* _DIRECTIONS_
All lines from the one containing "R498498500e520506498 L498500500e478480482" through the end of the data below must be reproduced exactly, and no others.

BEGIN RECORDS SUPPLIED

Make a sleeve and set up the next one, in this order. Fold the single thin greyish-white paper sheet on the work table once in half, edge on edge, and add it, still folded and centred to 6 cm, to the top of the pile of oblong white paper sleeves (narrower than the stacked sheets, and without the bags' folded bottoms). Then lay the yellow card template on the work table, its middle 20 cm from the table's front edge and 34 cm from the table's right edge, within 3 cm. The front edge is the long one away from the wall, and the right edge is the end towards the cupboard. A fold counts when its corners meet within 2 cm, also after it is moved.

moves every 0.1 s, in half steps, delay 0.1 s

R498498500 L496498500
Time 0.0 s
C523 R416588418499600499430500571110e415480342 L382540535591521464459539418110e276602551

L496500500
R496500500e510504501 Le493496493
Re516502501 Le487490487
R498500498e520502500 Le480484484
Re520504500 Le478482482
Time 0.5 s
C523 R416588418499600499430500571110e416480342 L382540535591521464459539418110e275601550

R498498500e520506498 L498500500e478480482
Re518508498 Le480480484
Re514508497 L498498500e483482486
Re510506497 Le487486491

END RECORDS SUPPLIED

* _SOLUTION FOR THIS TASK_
R498498500e520506498 L498500500e478480482
Re518508498 Le480480484
Re514508497 L498498500e483482486
Re510506497 Le487486491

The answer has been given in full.